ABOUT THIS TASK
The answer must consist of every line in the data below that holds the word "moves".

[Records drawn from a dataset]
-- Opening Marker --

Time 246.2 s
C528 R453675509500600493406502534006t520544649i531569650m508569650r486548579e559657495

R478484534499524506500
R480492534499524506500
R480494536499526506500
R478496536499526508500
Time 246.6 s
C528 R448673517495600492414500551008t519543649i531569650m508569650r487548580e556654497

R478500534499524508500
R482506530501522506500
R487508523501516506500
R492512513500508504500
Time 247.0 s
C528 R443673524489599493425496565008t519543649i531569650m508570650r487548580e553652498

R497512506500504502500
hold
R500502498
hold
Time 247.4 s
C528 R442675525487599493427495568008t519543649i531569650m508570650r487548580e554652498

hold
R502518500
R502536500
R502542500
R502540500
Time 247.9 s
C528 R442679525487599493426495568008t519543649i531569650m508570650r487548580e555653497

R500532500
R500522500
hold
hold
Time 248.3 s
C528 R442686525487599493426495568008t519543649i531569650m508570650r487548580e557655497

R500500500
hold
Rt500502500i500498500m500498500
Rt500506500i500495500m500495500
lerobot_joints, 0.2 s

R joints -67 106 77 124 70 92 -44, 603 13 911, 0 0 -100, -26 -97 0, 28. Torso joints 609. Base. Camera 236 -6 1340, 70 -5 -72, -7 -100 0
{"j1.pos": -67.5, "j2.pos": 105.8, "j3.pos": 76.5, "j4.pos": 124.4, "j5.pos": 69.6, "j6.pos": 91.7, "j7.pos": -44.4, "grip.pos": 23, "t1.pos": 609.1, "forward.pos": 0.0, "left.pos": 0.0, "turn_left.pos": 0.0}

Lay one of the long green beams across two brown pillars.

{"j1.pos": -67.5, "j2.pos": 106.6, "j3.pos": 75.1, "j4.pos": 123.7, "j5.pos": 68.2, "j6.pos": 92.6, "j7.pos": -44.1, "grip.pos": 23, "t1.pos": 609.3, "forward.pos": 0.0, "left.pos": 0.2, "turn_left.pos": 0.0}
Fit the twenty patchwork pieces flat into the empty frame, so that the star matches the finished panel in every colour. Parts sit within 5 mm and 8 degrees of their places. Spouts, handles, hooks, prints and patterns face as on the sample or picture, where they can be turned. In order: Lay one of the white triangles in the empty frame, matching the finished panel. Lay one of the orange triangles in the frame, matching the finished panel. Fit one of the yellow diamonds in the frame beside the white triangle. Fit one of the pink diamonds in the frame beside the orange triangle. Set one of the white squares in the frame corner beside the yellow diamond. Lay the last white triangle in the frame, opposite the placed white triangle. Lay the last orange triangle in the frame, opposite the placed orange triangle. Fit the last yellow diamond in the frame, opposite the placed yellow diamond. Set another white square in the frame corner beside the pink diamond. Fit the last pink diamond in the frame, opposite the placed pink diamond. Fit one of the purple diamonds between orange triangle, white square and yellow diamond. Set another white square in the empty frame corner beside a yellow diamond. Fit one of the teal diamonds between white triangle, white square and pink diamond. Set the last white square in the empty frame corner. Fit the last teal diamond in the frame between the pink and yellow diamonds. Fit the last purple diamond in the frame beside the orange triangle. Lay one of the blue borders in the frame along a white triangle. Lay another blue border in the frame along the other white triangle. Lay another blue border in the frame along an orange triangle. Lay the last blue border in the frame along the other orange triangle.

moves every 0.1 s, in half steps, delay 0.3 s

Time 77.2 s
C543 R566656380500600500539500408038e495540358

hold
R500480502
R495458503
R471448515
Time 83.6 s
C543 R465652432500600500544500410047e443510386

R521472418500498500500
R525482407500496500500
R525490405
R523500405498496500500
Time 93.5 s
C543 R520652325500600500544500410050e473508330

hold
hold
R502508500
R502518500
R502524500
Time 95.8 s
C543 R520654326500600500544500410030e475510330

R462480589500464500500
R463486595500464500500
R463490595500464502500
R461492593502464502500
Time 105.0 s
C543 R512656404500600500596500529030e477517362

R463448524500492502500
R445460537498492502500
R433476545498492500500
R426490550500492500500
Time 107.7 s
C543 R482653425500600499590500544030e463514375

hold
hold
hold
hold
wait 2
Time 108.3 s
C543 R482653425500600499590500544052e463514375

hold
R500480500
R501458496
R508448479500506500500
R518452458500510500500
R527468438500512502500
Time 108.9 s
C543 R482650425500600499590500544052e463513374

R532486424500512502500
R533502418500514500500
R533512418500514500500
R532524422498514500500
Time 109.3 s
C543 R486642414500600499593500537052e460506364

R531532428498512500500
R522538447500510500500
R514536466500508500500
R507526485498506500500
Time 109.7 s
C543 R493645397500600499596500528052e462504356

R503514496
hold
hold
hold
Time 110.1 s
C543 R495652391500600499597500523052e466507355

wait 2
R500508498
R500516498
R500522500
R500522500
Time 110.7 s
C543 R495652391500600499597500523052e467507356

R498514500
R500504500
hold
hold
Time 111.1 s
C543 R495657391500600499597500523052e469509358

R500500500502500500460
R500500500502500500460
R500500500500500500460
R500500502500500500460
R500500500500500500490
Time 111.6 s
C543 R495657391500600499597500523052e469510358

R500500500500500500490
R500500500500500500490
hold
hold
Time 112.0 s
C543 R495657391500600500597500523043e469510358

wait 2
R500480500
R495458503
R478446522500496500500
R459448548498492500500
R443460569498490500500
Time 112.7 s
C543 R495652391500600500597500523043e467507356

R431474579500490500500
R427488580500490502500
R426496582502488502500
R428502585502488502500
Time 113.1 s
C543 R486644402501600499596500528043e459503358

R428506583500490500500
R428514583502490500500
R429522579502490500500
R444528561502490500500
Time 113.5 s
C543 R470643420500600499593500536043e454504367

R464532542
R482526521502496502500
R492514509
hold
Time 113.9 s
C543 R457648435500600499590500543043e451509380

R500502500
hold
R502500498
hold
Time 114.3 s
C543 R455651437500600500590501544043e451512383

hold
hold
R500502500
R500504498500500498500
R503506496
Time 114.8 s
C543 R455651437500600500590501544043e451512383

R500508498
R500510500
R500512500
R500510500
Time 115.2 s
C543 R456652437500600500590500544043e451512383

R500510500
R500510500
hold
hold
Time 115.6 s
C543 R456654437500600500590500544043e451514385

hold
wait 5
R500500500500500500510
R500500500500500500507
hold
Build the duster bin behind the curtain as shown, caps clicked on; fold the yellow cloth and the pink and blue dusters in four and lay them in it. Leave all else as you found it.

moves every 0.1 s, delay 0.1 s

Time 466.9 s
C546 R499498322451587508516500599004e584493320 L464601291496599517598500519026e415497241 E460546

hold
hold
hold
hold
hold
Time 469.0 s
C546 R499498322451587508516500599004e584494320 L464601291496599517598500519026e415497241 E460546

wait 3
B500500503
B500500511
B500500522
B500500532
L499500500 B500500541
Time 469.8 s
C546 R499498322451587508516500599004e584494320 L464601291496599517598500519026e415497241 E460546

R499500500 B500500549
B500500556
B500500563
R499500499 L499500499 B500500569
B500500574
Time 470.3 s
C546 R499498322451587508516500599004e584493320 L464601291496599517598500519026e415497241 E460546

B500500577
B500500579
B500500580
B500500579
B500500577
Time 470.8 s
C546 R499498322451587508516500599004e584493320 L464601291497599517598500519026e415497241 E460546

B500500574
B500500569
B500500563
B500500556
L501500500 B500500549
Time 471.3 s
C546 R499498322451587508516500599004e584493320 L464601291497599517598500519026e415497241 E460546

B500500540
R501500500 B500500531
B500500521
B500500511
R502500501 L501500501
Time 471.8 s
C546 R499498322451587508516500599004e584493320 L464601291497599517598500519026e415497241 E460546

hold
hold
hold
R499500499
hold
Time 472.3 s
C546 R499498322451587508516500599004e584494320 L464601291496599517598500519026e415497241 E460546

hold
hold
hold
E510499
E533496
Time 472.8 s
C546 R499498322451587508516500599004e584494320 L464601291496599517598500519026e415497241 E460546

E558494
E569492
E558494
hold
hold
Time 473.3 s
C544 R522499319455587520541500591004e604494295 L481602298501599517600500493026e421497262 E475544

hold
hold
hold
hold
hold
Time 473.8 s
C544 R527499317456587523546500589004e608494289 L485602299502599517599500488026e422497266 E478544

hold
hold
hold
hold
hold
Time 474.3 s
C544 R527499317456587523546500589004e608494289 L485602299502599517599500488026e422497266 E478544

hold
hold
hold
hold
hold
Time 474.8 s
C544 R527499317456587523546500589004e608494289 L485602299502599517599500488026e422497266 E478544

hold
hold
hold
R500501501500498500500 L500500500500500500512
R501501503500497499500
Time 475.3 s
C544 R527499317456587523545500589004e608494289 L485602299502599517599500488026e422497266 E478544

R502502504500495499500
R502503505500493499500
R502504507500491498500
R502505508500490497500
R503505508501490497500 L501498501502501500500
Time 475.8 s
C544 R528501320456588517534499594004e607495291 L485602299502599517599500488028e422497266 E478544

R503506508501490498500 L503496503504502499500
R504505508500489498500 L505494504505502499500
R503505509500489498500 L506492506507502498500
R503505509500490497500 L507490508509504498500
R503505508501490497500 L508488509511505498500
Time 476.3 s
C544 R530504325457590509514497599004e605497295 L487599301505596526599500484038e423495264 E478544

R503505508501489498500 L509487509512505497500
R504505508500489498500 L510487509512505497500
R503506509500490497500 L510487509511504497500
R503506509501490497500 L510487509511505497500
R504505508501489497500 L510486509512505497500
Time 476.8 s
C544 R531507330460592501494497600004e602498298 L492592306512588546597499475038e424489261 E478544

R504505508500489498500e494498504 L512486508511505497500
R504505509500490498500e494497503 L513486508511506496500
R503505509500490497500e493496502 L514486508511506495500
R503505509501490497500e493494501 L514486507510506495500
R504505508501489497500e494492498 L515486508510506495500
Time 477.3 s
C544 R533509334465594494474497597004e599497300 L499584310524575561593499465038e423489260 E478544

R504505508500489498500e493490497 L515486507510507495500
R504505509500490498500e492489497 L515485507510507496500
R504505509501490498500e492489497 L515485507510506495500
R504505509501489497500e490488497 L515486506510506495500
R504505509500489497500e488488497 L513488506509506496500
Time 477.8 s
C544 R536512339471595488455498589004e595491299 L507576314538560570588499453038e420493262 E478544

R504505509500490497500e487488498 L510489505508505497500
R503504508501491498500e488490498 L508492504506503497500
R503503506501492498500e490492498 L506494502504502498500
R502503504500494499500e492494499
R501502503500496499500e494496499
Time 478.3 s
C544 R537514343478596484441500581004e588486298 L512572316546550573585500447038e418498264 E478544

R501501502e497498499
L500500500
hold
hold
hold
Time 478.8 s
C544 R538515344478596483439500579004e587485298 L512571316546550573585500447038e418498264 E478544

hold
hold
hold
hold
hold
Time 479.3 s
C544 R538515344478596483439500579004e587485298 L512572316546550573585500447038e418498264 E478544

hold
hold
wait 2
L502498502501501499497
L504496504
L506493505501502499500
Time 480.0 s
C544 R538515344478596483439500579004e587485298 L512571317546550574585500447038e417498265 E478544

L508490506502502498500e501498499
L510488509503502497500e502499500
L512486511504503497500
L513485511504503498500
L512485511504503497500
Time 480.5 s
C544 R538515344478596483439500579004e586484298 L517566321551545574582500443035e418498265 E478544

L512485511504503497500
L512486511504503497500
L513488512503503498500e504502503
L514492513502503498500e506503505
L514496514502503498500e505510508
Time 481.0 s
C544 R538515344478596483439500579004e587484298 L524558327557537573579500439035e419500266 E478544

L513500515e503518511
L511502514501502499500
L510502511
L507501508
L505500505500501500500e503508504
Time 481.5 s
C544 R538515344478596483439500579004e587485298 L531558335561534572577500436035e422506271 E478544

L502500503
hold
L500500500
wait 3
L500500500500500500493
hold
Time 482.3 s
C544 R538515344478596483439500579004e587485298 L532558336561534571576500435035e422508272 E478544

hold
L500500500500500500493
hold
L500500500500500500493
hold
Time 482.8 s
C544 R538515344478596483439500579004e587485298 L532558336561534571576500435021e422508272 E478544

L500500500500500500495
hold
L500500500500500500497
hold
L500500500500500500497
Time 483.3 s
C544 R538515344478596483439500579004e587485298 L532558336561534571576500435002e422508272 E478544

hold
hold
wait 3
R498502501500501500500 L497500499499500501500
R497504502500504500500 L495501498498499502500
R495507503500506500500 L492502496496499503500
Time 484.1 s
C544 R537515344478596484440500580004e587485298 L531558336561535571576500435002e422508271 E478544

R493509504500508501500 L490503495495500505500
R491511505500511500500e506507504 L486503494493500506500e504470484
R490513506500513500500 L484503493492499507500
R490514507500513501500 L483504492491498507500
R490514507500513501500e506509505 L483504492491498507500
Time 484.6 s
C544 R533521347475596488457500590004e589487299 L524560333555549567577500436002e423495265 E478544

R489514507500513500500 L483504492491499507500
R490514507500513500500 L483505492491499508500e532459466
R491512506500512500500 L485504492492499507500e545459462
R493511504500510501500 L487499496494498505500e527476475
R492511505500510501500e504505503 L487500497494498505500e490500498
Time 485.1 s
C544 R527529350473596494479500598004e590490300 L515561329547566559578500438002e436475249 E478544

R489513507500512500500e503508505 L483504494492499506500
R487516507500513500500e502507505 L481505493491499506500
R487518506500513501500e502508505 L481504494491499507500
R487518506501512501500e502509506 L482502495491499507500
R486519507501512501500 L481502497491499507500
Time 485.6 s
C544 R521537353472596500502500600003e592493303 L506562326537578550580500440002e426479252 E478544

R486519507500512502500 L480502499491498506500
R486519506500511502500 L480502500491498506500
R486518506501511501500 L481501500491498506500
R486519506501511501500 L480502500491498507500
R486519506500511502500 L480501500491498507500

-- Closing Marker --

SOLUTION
moves every 0.1 s, in half steps, delay 0.3 s
moves every 0.1 s, delay 0.1 s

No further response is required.